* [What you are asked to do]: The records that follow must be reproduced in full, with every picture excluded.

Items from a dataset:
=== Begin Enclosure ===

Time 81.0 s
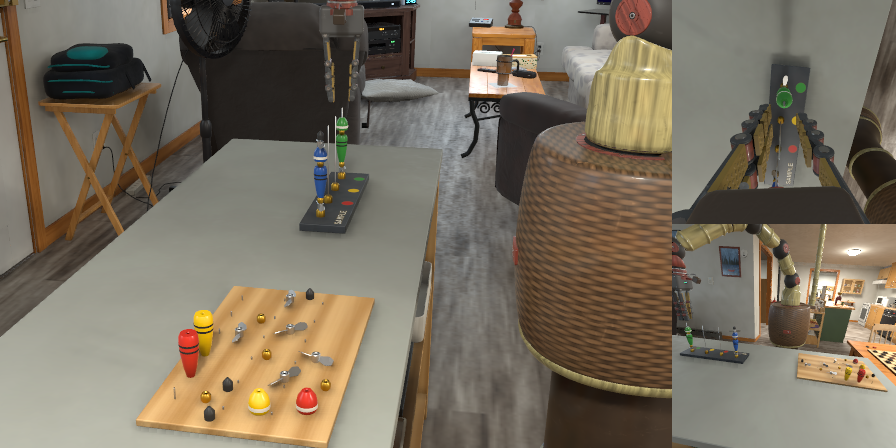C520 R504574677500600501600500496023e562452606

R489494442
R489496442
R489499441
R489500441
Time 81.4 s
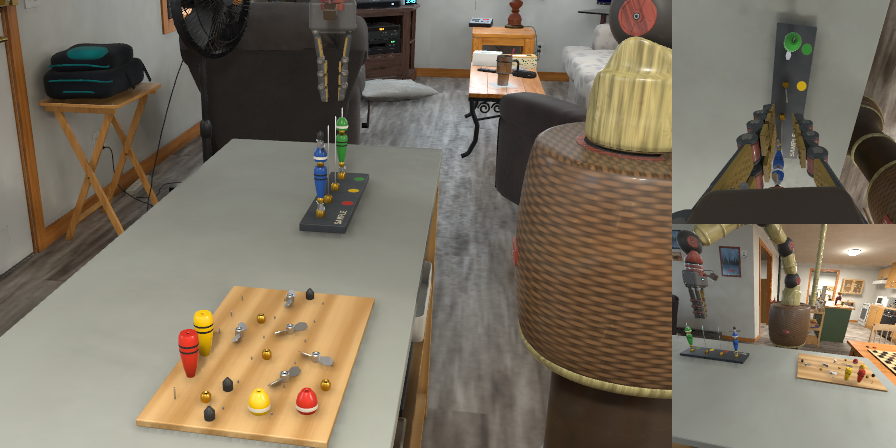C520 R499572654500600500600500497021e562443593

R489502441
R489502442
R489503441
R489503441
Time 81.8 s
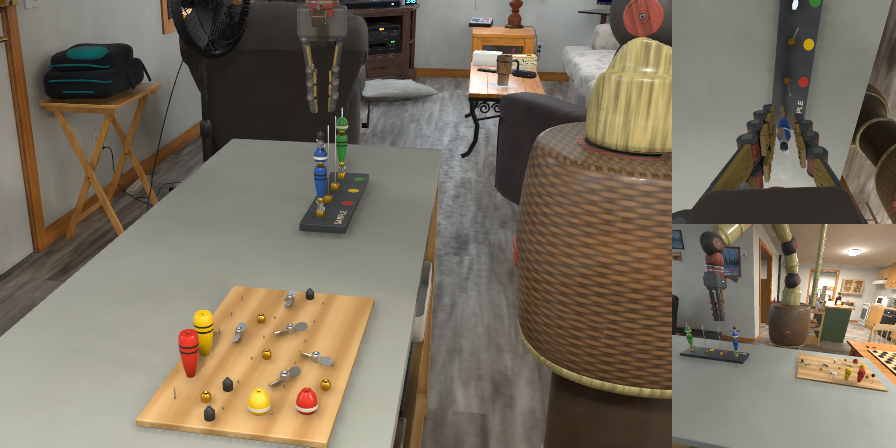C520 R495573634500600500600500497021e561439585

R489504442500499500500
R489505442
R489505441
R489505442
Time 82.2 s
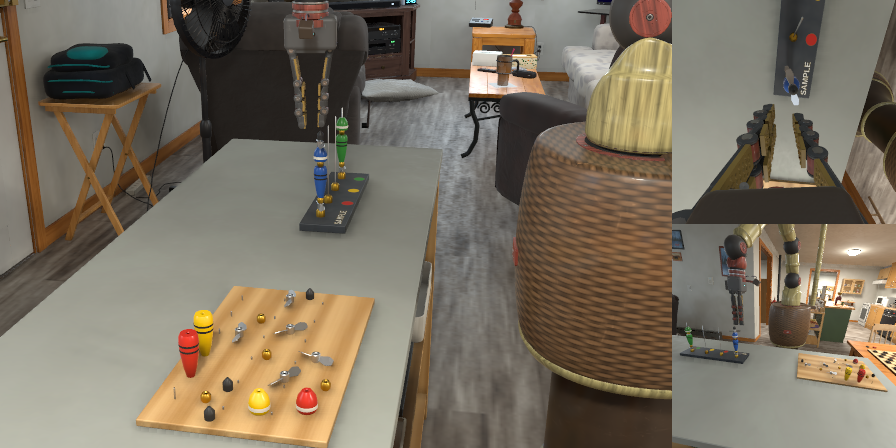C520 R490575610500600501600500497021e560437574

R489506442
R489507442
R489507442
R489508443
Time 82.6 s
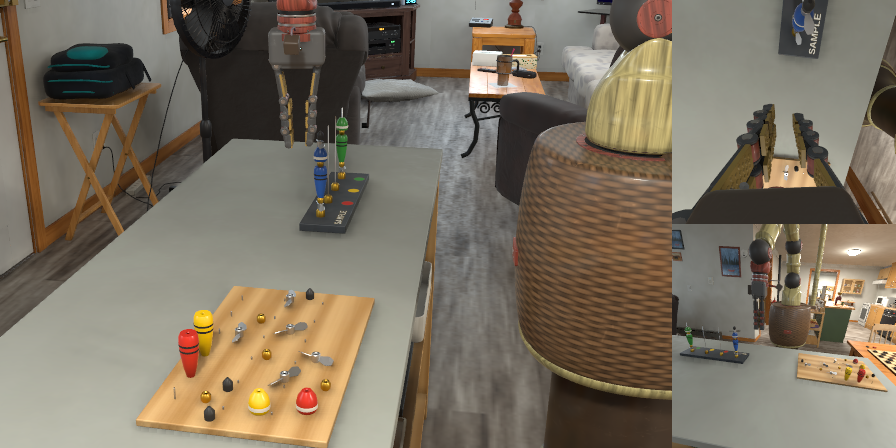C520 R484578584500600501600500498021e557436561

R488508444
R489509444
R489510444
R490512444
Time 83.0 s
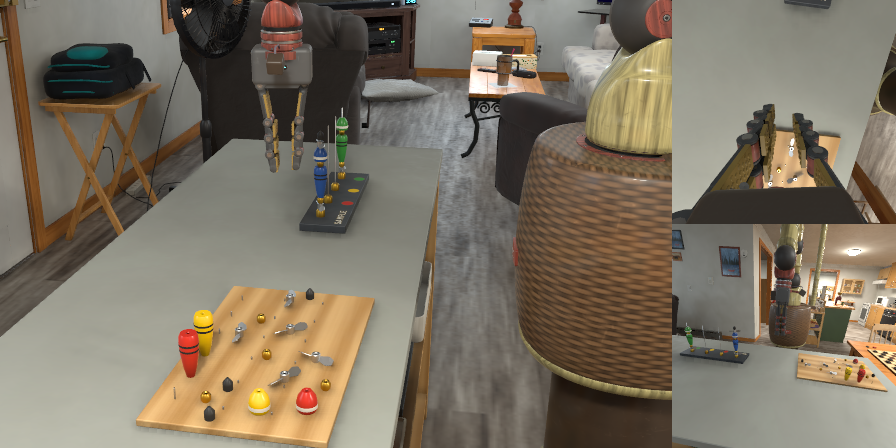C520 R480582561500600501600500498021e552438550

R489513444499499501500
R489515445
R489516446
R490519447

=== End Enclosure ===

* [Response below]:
Time 81.0 s
C520 R504574677500600501600500496023e562452606

R489494442
R489496442
R489499441
R489500441
Time 81.4 s
C520 R499572654500600500600500497021e562443593

R489502441
R489502442
R489503441
R489503441
Time 81.8 s
C520 R495573634500600500600500497021e561439585

R489504442500499500500
R489505442
R489505441
R489505442
Time 82.2 s
C520 R490575610500600501600500497021e560437574

R489506442
R489507442
R489507442
R489508443
Time 82.6 s
C520 R484578584500600501600500498021e557436561

R488508444
R489509444
R489510444
R490512444
Time 83.0 s
C520 R480582561500600501600500498021e552438550

R489513444499499501500
R489515445
R489516446
R490519447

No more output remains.